In August 2016, Sabry’s brother sprayed his imprisoned sibling’s face and bandaged limbs, clasped between the claws of an ominous scorpion, onto a wall in downtown Cairo. Next to it he wrote, “This is the third Eid Sabry is spending in prison without having done anything wrong or against the law…” in an appeal to anyone who might walk past and see it.

“On the day of Arafa (the night of Eid al-Adha) and the four days of the holiday, the prisoners are completely locked in,” says Sabry’s mother. She made a trip just before Eid 2016 to Tora maximum security prison, the grisly reputation of which has earned it the name “Scorpion.”

She took with her pasta, rice, four kilos of liver, two kilos of fried chicken, two kilos of Alexandrian birds, four kilos of bananas, three kilos of apples, two kilos of strawberries and three kilos of cantaloupe for her son during the festival. In the end, only two pieces of liver, two pieces of chicken, two apples and two bananas were allowed in by the guards and she had to return home with the rest.

Sabry, who was 26 years old at the time, was arrested on March 29, 2015 from his home in Cairo. He had just come back from a football match and was waiting for a food delivery when there was a knock at the door.

“He opened it thinking it was the delivery man. Instead, we found state security forces wearing black, armed with rifles suddenly all over the flat. They asked for his father, who was not around at the time,” Sabry’s mother says. Then there was some confusion when one of the officers wanted to determine whether Sabry’s name was Mohamed or not. Getting angry and apparently not finding who he was looking for, the officer took Sabry with him.

“You’re coming with me,” the officer told him, making Sabry leave the house barefoot, his mother recounts. “I started shouting at the officer, then I got his shoes and put them on for him. They took him and left,” she adds. “They also went downstairs and took his father from his grandmother’s flat.”

Sabry’s father, who was also arrested in his 20s, had a similar experience. Despite having no connection to political or religious groups, according to his family, he was also randomly arrested and imprisoned for charges relating to terrorist activity in 1986-1987. Since his arrest 20 years ago, Sabry’s father has been regularly harassed by state security without any formal trial.

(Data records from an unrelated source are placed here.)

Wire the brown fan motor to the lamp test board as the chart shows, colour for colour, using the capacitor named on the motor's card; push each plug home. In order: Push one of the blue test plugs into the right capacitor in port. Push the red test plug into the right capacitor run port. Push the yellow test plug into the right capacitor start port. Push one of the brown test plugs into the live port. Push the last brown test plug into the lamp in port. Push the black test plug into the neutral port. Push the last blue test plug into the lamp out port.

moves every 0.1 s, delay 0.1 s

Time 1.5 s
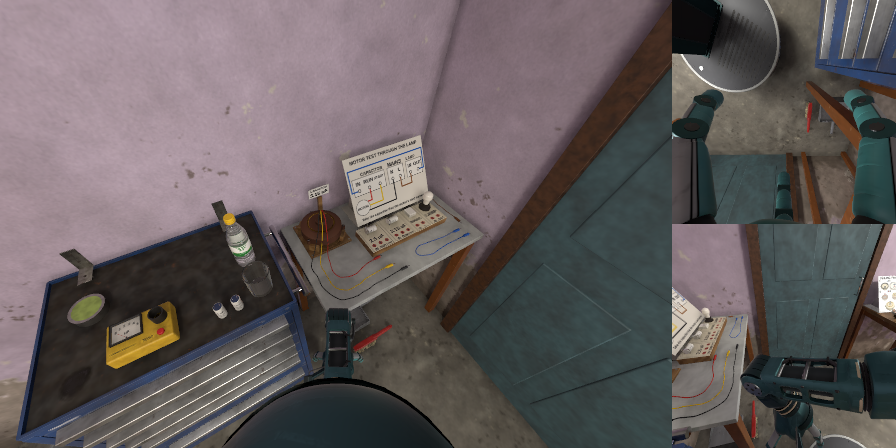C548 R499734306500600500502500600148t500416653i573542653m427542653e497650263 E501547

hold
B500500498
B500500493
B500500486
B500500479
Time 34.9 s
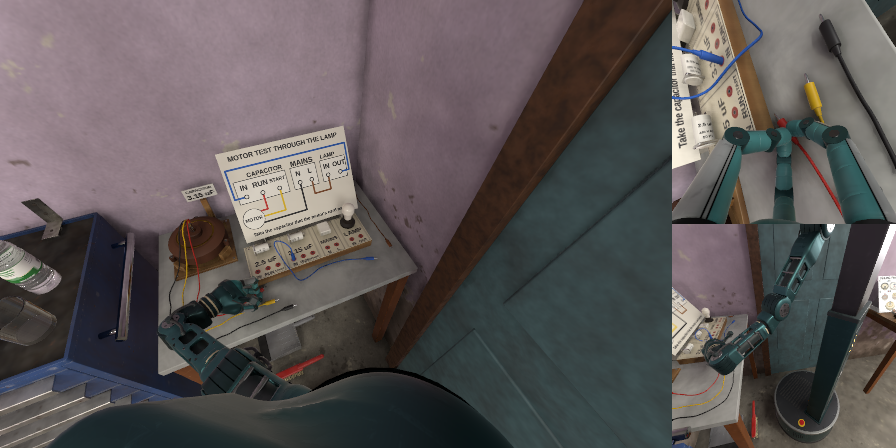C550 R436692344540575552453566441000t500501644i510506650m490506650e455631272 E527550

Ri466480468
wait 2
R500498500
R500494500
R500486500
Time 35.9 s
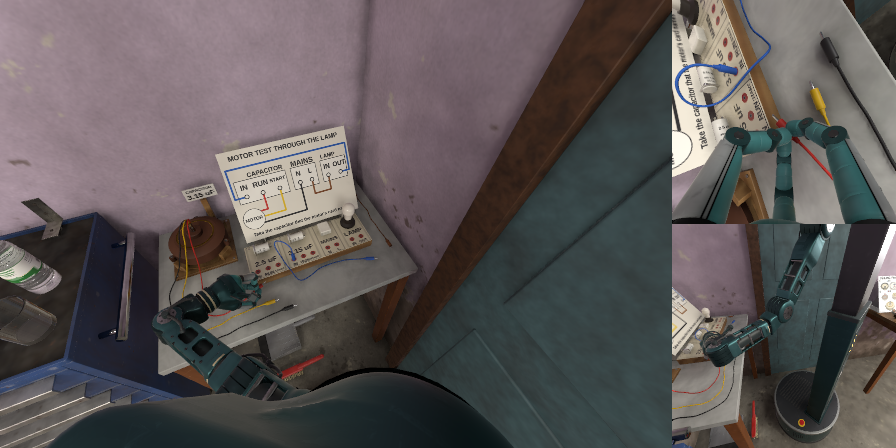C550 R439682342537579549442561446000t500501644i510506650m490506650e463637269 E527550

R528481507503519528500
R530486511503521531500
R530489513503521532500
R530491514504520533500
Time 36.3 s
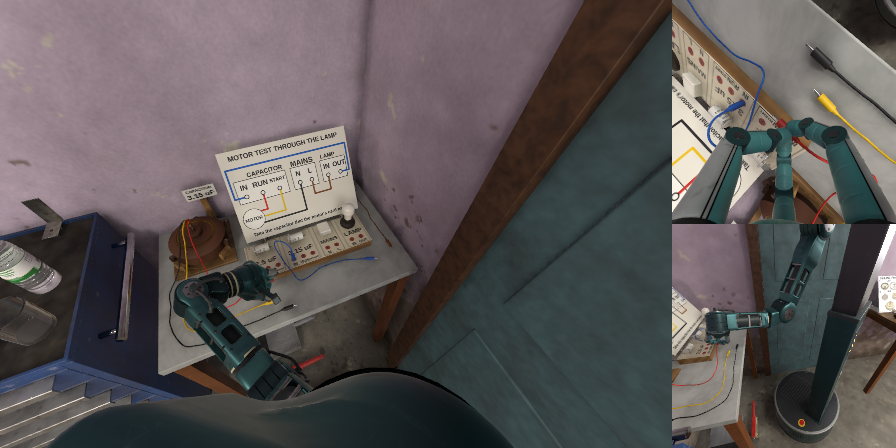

“We don’t even have to do anything for them to come to the door,” says Sabry’s mother.

Even though the public prosecution issued an official order for Sabry’s release and handed his father a 15-day sentence for belonging to the Muslim Brotherhood, Sabry never came home. His mother moved out of the house with her other sons for fear of their safety and went repeatedly to the public prosecutor’s office asking where Sabry was being held. “They told me, ‘No, your son got released, go and see where he’s gone’,” she says.

Even though the public prosecution issued an official order for Sabry’s release and handed his father a 15-day sentence for belonging to the Muslim Brotherhood, Sabry never came home. His mother moved out of the house with her other sons for fear of their safety and went repeatedly to the public prosecutor’s office asking where Sabry was being held. “They told me, ‘No, your son got released, go and see where he’s gone’,” she says.

For 21 days no one had any idea where Sabry was or what had happened to him, until his mother received a phone call from him. “He said, ‘Mum, listen to me. I was in Lazoghly (the site of the Ministry of Interior and its National Security wing) and they opened a case with state security for me. Now I am going to the State Security Agency prosecutor’s office, please find me a lawyer’,” she recalls.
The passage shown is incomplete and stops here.